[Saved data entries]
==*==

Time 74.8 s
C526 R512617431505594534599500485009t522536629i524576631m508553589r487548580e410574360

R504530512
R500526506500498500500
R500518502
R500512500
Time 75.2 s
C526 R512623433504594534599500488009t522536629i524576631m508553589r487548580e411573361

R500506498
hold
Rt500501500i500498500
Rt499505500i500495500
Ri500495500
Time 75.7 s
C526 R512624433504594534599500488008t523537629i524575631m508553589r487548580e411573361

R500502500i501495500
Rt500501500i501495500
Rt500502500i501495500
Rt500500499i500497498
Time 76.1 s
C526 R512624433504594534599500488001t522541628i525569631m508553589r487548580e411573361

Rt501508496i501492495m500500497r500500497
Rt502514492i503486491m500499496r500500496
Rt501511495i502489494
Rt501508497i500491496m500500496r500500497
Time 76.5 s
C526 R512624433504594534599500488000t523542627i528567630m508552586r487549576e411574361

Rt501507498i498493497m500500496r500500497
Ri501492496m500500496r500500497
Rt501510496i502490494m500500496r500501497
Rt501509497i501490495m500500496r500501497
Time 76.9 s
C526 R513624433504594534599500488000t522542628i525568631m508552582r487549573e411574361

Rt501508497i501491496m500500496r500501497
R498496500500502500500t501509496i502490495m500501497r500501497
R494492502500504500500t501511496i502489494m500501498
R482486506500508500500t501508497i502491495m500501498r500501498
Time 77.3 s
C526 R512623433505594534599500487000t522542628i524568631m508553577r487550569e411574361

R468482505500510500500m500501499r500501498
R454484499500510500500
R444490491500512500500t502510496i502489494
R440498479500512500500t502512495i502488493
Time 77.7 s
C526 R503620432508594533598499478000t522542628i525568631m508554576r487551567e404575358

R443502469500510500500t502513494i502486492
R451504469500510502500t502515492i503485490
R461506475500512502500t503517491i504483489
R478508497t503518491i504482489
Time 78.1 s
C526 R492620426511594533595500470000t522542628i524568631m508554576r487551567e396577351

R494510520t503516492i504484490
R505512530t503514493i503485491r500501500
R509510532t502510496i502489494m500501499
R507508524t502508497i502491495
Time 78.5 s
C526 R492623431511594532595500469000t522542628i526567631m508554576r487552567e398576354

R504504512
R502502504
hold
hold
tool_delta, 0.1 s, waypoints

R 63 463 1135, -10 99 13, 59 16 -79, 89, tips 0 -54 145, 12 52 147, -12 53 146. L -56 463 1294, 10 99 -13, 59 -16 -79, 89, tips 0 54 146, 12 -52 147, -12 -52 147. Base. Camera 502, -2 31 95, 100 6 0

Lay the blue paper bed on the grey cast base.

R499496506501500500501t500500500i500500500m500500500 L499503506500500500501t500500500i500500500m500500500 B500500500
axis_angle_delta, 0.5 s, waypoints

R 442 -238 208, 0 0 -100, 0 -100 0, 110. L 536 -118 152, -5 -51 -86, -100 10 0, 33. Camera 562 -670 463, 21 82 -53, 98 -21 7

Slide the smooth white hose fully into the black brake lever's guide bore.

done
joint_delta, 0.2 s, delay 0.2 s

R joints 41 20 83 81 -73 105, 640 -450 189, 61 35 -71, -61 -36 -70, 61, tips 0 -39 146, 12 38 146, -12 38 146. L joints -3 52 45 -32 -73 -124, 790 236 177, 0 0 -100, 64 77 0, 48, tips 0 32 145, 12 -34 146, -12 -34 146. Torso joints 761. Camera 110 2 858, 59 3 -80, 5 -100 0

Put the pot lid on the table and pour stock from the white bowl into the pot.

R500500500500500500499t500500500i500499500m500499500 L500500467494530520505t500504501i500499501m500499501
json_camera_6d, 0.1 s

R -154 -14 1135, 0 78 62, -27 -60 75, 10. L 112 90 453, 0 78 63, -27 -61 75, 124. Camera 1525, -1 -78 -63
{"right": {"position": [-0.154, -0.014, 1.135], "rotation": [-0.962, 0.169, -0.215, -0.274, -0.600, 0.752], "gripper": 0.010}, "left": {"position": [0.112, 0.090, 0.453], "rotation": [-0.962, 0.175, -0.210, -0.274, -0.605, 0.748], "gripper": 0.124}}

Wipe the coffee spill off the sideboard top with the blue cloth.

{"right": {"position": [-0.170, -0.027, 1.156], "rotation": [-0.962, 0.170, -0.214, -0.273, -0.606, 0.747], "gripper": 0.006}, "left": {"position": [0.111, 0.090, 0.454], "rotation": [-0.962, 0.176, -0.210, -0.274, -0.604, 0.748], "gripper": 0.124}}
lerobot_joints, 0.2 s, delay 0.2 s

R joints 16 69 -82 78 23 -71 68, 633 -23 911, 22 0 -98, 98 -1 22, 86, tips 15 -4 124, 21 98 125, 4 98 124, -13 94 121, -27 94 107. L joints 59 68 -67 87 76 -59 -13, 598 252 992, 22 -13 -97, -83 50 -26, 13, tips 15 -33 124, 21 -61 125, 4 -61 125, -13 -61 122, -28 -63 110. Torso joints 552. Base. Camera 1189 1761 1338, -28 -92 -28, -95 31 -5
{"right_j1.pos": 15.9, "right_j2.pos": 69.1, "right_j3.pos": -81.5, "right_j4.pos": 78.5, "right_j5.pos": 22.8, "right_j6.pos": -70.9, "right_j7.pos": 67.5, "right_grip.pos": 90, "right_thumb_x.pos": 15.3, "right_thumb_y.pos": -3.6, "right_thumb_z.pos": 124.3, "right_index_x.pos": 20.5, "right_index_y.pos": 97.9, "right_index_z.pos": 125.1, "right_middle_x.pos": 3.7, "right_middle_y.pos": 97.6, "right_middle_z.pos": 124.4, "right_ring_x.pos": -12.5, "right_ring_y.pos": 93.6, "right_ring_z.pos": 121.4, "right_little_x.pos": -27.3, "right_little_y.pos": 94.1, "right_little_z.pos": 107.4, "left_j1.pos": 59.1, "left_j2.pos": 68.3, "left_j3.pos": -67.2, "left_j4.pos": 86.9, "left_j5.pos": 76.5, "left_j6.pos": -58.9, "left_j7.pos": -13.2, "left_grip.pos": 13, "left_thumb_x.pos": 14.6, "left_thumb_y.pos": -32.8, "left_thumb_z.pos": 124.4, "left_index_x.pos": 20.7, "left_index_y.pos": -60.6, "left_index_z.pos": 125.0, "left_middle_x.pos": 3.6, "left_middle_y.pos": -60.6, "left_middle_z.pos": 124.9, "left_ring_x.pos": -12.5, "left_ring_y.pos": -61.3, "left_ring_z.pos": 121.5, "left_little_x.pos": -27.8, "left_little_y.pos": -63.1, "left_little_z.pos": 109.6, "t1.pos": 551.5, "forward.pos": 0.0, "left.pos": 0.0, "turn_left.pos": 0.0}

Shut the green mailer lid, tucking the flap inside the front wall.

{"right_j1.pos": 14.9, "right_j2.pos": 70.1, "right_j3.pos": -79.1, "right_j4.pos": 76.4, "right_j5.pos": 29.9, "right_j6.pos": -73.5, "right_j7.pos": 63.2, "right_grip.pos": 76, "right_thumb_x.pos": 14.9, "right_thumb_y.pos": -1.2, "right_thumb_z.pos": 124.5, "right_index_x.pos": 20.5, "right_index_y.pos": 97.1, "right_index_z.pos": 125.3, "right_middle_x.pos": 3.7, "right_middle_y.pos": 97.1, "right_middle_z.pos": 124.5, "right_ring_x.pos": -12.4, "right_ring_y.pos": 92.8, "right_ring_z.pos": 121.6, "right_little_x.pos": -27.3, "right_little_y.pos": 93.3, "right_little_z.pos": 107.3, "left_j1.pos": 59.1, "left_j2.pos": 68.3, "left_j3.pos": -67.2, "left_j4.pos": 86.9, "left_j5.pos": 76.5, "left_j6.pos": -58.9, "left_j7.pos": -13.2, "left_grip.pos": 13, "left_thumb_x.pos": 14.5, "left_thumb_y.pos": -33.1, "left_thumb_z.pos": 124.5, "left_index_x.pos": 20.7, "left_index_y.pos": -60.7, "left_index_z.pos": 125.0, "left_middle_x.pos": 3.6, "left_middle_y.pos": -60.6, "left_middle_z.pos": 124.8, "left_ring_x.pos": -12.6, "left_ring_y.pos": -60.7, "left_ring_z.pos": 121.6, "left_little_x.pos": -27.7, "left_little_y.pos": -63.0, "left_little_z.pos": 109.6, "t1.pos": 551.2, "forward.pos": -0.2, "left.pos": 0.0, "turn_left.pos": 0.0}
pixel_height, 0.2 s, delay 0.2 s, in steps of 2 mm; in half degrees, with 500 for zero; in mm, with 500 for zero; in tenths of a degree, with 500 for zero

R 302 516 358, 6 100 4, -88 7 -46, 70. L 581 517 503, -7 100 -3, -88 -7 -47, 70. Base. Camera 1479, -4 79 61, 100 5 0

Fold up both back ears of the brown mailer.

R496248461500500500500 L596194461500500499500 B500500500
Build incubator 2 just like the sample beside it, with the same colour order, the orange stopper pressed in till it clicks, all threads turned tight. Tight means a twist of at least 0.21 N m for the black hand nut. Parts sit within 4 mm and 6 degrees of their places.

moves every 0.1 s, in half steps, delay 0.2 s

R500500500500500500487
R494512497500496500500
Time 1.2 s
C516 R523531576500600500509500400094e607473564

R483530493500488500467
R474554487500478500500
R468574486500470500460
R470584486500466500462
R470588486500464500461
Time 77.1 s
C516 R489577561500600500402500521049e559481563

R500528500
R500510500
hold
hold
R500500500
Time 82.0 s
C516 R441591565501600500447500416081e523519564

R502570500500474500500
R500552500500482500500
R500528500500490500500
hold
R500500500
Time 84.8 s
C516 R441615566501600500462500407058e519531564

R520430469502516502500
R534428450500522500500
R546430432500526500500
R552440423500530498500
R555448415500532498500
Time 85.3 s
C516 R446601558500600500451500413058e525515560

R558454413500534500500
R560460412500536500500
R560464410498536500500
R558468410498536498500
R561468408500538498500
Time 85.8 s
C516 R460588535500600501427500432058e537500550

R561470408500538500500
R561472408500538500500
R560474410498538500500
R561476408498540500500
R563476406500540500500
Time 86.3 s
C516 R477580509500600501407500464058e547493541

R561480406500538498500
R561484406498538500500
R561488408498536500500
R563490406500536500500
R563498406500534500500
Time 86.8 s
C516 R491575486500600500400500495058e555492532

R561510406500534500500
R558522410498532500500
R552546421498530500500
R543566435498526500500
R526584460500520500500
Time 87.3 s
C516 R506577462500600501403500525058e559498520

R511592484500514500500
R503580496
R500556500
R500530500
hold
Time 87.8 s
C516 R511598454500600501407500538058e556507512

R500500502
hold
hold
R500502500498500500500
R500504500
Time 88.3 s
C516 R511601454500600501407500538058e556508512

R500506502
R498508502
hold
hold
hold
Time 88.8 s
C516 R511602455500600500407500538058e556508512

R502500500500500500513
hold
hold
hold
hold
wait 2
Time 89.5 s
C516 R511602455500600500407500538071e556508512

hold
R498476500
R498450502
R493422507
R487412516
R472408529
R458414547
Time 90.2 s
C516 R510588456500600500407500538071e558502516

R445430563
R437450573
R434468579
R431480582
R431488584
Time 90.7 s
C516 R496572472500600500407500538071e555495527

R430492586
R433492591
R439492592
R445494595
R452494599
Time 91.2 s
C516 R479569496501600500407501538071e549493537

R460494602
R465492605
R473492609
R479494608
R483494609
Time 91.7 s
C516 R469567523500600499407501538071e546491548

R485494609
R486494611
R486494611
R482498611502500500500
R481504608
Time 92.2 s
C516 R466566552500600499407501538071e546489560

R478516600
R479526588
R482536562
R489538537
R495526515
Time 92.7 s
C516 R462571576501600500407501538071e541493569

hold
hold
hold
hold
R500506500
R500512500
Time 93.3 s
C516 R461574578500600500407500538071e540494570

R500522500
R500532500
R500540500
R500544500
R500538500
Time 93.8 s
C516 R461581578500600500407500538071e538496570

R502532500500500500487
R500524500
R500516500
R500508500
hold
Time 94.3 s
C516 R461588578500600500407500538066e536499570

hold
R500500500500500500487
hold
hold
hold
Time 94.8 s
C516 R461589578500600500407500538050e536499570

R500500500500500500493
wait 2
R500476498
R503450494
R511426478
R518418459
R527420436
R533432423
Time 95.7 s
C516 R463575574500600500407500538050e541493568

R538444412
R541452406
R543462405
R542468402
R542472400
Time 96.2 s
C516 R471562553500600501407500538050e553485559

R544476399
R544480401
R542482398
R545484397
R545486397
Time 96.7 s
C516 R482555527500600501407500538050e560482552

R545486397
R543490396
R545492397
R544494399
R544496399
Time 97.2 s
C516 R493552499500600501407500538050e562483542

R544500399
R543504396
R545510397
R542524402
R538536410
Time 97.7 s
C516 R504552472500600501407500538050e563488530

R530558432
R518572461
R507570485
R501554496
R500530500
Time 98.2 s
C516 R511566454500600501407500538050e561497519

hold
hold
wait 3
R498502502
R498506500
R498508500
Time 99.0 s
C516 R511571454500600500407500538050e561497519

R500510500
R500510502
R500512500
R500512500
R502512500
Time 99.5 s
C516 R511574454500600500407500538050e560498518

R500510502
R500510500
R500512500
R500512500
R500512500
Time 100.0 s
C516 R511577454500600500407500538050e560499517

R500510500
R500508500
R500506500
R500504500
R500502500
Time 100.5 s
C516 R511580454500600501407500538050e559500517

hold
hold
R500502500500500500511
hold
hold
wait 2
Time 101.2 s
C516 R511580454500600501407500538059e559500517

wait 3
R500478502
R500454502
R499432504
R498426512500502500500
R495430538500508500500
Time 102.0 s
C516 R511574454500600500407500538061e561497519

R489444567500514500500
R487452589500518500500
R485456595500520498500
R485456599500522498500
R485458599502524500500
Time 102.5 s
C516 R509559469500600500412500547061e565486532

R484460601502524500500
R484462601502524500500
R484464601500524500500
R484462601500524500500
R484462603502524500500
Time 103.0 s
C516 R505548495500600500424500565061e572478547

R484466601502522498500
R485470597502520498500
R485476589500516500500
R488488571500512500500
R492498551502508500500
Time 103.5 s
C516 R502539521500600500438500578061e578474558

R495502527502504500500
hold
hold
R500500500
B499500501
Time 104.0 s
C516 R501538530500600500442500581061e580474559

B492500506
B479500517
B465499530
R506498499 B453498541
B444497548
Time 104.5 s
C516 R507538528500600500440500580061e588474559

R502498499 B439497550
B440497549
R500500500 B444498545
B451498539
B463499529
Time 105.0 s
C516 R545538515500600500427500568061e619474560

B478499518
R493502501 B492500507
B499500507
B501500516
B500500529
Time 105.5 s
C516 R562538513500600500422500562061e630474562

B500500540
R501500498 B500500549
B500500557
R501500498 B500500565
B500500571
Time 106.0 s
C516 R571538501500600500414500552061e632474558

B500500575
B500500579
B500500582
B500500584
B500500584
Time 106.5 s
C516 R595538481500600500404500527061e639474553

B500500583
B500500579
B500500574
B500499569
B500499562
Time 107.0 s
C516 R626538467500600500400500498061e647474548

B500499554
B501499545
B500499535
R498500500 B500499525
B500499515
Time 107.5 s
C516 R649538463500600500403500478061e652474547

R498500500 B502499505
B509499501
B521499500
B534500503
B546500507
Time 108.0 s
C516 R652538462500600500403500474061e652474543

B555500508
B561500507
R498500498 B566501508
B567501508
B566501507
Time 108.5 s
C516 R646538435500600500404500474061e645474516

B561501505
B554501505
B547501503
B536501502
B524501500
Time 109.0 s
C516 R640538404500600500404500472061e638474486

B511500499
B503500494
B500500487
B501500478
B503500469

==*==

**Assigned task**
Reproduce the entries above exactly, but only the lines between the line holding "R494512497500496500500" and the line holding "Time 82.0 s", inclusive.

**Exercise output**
R494512497500496500500
Time 1.2 s
C516 R523531576500600500509500400094e607473564

R483530493500488500467
R474554487500478500500
R468574486500470500460
R470584486500466500462
R470588486500464500461
Time 77.1 s
C516 R489577561500600500402500521049e559481563

R500528500
R500510500
hold
hold
R500500500
Time 82.0 s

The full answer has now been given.